After generating LLM-based topic names, you can view them in the web interface:
-
Start the server:
python manage.py runserver
-
Navigate to http://localhost:8000/
-
Select your dataset and analysis
-
Topic names will be displayed with the "LLM-10words" naming scheme
You can switch between different naming schemes (Top3, TF-ITF Top 3, LLM-10words) in the interface.
Make sure you've set the environment variable:
export OPENAI_API_KEY='your-key-here'Verify it's set:
echo $OPENAI_API_KEYInstall the OpenAI package:
pip install openaiIf you hit rate limits with many topics:
- Add delays between API calls
- Use gpt-4o-mini (higher rate limits)
- Batch process topics in smaller groups
If fallback_to_topn=True (default), the system will automatically use simple Top-3 naming for any topics that fail LLM generation. This ensures robustness even with API issues.

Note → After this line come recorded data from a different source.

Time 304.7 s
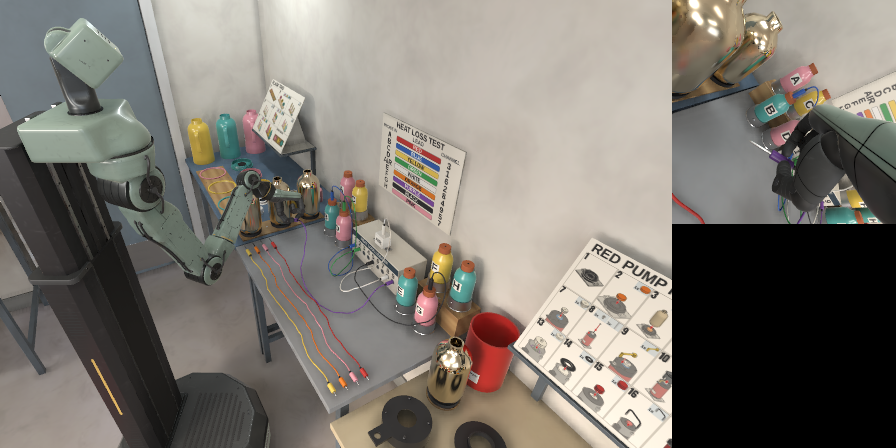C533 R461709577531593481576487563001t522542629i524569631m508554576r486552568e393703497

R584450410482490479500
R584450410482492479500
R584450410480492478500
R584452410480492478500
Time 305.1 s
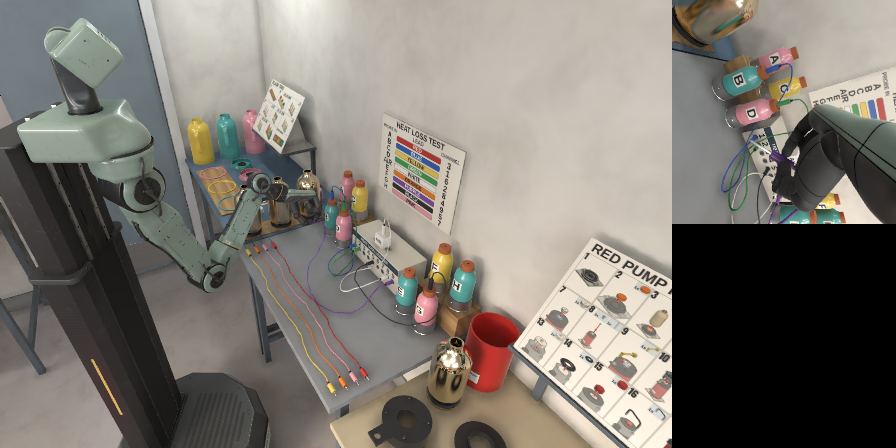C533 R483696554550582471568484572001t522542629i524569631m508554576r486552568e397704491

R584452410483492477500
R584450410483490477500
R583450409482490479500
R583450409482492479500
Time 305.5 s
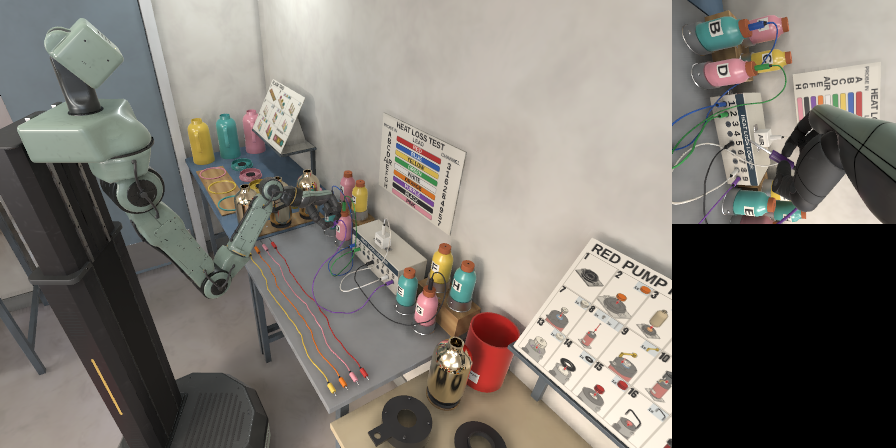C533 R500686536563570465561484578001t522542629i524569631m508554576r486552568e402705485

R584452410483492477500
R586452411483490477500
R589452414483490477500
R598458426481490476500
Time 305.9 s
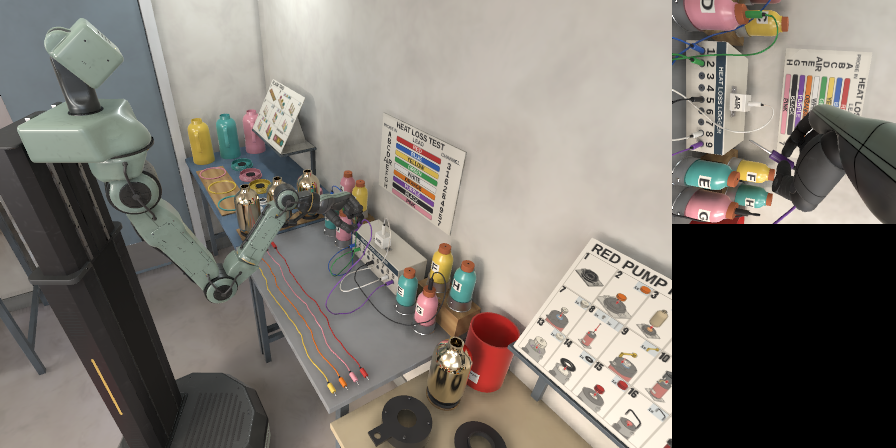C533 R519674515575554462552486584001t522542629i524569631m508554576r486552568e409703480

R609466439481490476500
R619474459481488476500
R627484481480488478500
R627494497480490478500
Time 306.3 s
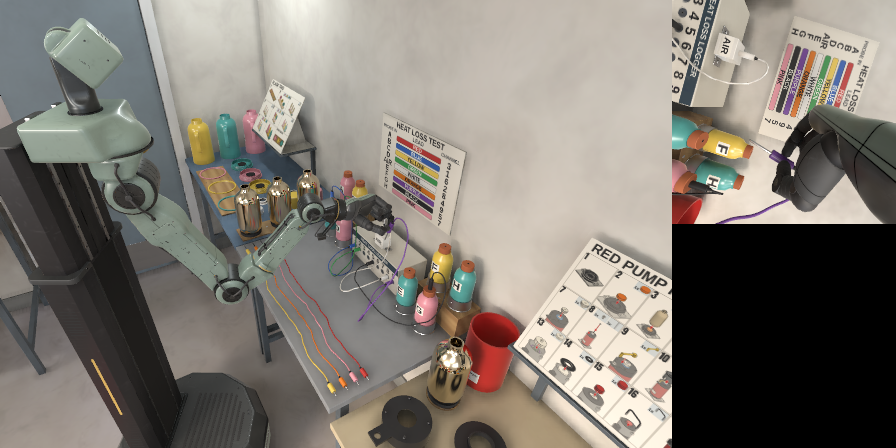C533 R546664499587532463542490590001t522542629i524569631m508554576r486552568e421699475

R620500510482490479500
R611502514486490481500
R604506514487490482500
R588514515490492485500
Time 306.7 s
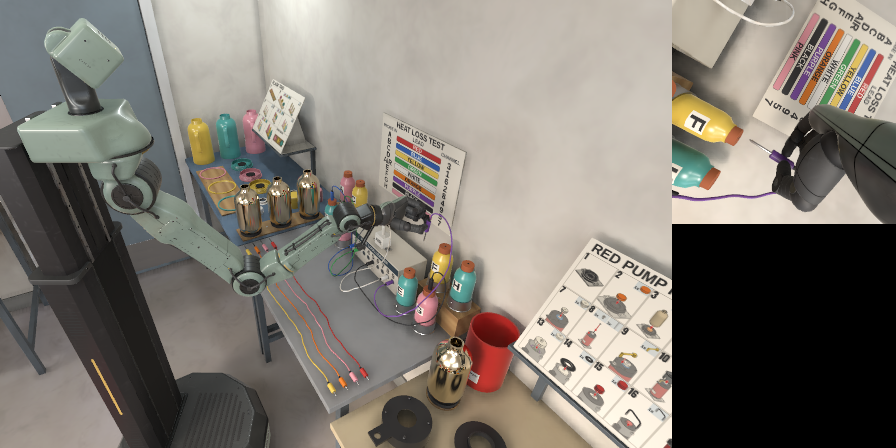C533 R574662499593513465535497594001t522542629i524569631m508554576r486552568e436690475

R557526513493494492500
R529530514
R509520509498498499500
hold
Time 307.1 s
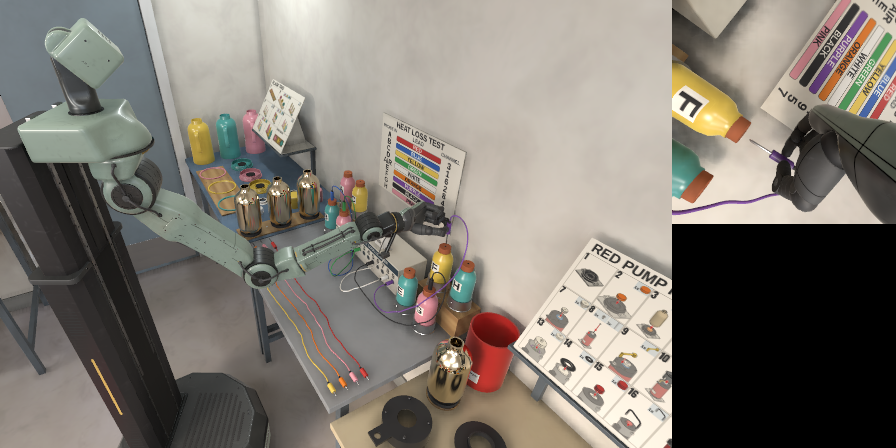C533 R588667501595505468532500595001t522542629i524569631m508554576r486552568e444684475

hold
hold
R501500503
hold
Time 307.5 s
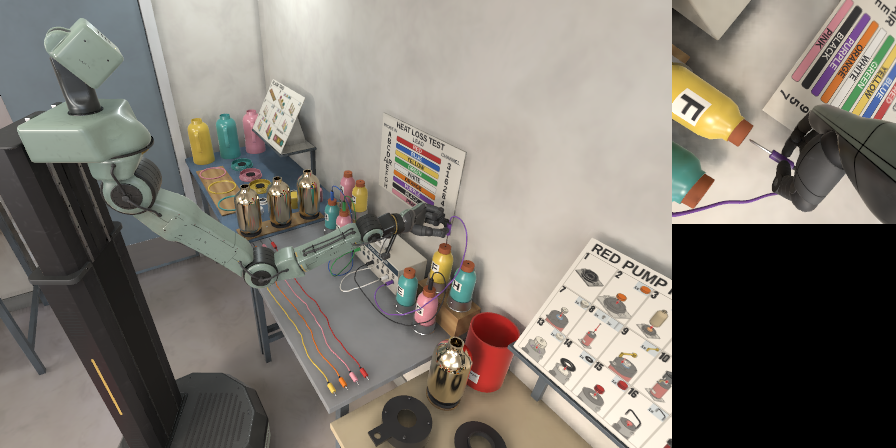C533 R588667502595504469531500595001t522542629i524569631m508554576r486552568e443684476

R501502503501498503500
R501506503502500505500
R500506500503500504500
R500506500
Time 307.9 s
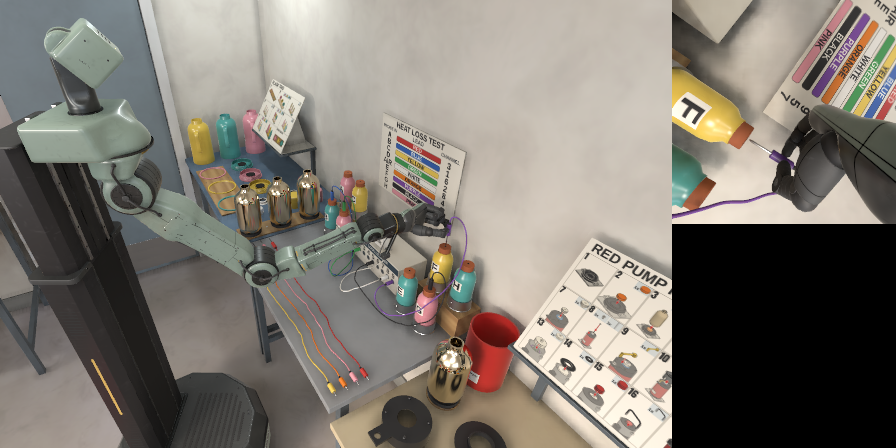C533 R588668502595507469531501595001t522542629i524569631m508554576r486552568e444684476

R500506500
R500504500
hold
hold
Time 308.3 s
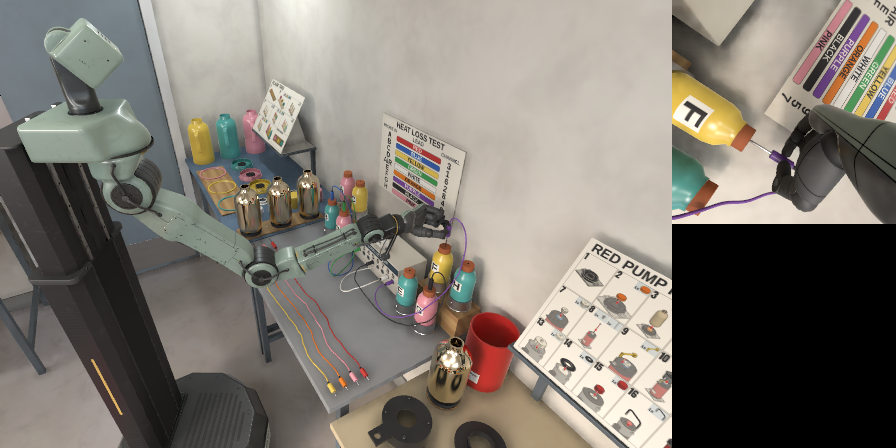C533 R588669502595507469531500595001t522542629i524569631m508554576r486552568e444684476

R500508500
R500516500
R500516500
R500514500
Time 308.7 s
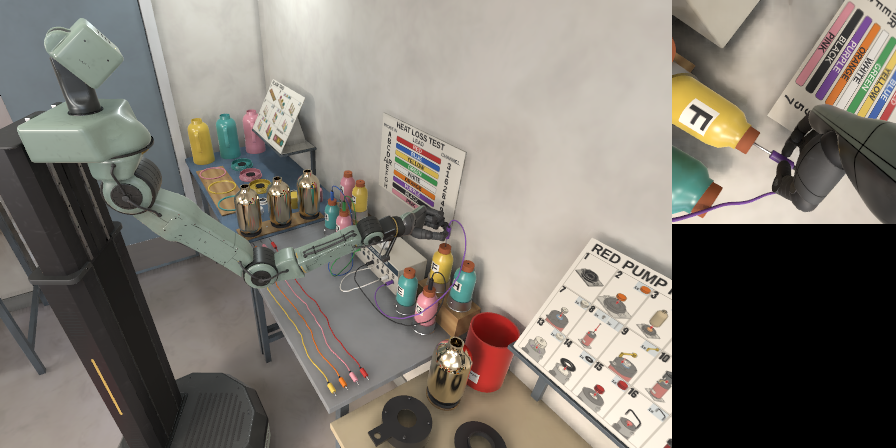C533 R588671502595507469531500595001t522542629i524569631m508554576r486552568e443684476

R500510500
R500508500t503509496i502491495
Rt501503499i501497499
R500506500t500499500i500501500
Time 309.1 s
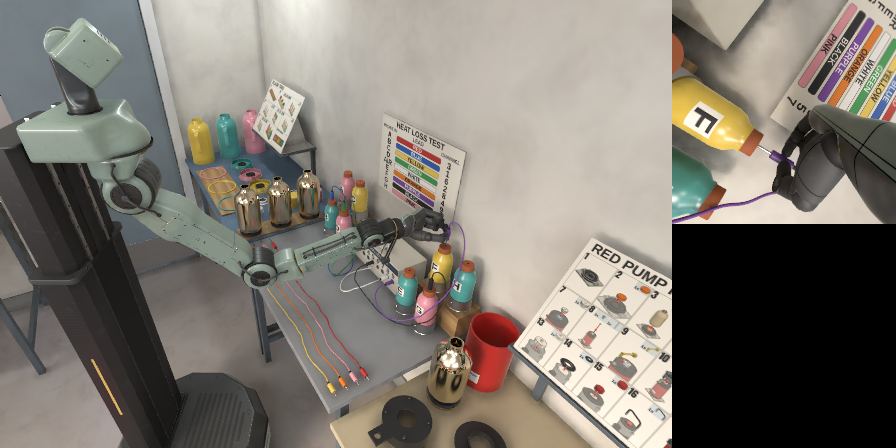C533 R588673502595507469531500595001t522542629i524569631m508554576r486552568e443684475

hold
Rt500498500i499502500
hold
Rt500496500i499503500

# Generate LLM names for a 20-topic State of the Union analysis
llm_namer = LLMTopicNamer(n_words=12, n_docs=5, model="gpt-4o-mini")
create_topic_names('default', analysis_db, [llm_namer], verbose=True)Example output:
-
Instead of: "war military troops"
-
LLM generates: "Military Operations and National Defense"
-
Instead of: "economy jobs workers"
-
LLM generates: "Economic Growth and Employment"
You can specify different OpenAI models:
# Use GPT-4o for higher quality (more expensive)
llm_namer = LLMTopicNamer(model="gpt-4o")
# Use GPT-3.5 for faster, cheaper naming
llm_namer = LLMTopicNamer(model="gpt-3.5-turbo")To automatically generate LLM names during analysis, modify your analysis script:
# After running analysis
python tg.py analyze state_of_the_union --number-of-topics 20 --stopwords stopwords/english_all.txt
# Then run LLM naming
python generate_llm_names.pyOr create a combined script that does both.